The CEO outlined clear priorities for the coming year:

  1. Deploy Advanced Tech to OC San: Bring their most advanced system to the Orange County Sanitation District in California—a major validation project.
  2. Scale the Orlando Hub: Begin receiving and destroying significant volumes of PFAS wastes in Orlando.
  3. New Demonstrations: Deploy their mobile system to St.

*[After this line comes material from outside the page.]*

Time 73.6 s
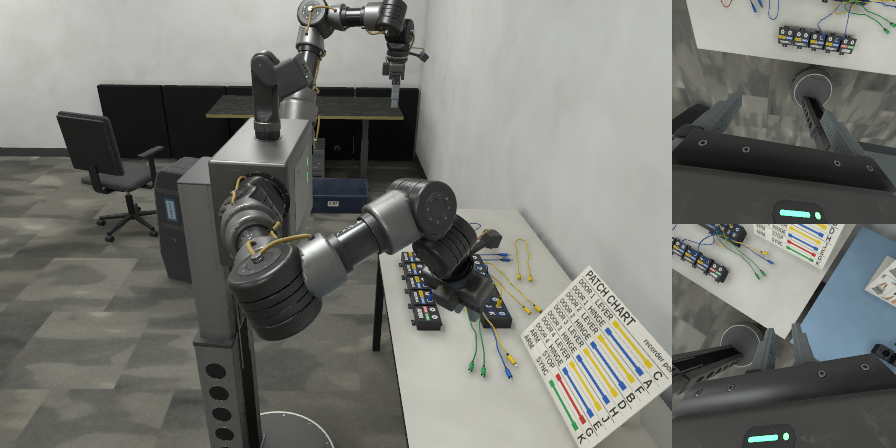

Cloud, MN to destroy PFAS-laden biosolids.
  4. Scale the Technology: Design systems for higher volumes of slurries and liquids.
  5. Form Strategic Partnerships: Engage with industrial and infrastructure partners to accelerate deployment.
  6. Disciplined Capital Strategy: Pursue funding that avoids unnecessary dilution and ties capital raises to hitting milestones.

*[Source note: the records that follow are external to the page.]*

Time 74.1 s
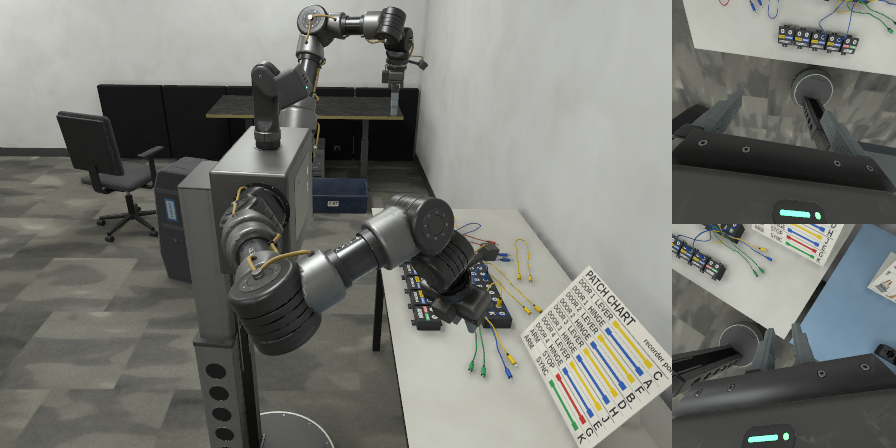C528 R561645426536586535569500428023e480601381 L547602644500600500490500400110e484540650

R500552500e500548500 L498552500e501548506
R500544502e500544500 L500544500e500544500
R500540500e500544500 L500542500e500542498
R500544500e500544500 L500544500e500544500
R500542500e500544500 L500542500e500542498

⚖️ Big Picture: Strengths & Risks

👍 Strengths (The Bull Case):

  • Massive Market Need: PFAS and biosolids are urgent, global environmental problems with growing regulatory pressure.
  • Validated Technology: Successful demonstrations with the U.S. military and municipal clients provide credibility.
  • Strategic Hub: The Orlando facility is a key asset for showcasing tech to global potential clients.
  • Clear New Leadership Focus: The new CEO's emphasis on execution and discipline is a positive shift.

⚠️ Risks (The Bear Case):

  • Cash Position & Dilution Risk: With $3.2M in cash and big losses, they will likely need to raise more money soon, which could dilute current shareholders.
  • Revenue & Commercialization Ramp: Revenue is still minimal. Turning pilot projects into recurring, large-scale contracts is unproven.
  • Execution Risk: Scaling complex hardware technology and managing multiple deployments is challenging.
  • Customer Concentration: Heavy reliance on a few key partners and municipal clients.

🧠 The Analogy

Think of 374Water as a startup building a revolutionary new type of recycling center for toxic waste. They have a working prototype that the government has tested and approved (military demos). Now, under a new "General Manager" (CEO), they are trying to open their first few permanent facilities (Orlando hub, Olathe sale) to prove the business model. The problem? They've spent most of their initial savings building the prototype and staffing up, and they need to borrow or sell more ownership (raise capital) to open those facilities and keep the lights on before the money runs out.

📇 Key Contacts & People

  • Danny Bogar: Chief Executive Officer
  • Belton Copp: Vice President, Investor Relations

🧩 Final Takeaway

374Water is at a critical inflection point. A new CEO is steering the company with a sharper focus on executing its promising waste-destruction technology. However, the financials show a company consuming cash rapidly while early revenue lags. The story for 2026 will be about their ability to convert strategic projects into commercial revenue before their cash runway becomes a serious constraint.